Monday, June 11, 2012

Shower: A Blessing

One of the many, many things we take for granted these days is the ability to take a shower. Or a daily bath. Try to imagine your life without these amenities.

No big deal, you may think. One can wash in the sink, do a sponge bath, use plenty of deodorant and change clothes several times a day.
Yes, but how long will that be effective for the personal hygienic standards we have for ourselves?  How long before you just feel that these makeshift measures are overwhelmingly inadequate?
Because they are indeed inadequate in the long run.

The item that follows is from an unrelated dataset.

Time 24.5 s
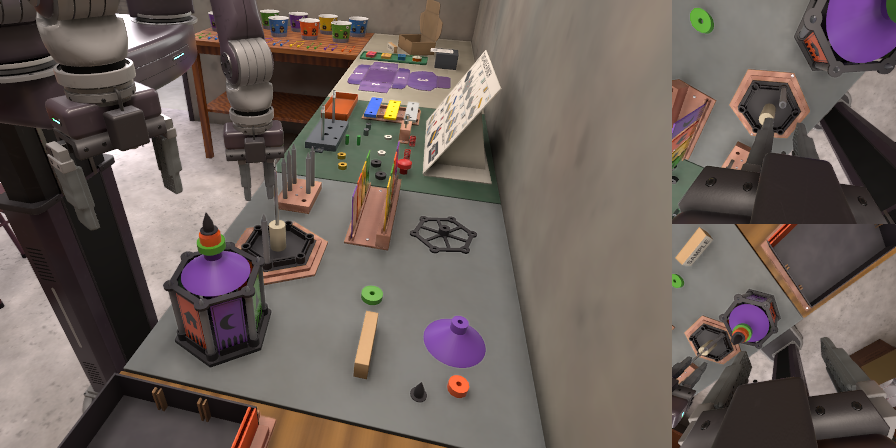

My bathroom is being remodeled. Actually, the floor is being replaced. Everything had to be taken out, and new floor joists put in, which means the foundation had to be adjusted or braced in a couple of places. Nothing is being done quickly, all is being done thoroughly. In the meantime, the only source of water to eash with is the kitchen sink.

To make it worse, I live in town, with house to the right of me, house to the left of me, houses behind me. There is really little expectation of privacy, even with blankets covering the windows and all the doors locked. One doesn't linger over ablutions in those circumstances.
Can't even put up a camp shower because of too-close neighbors and too many out of school children. They like to inspect and question and look.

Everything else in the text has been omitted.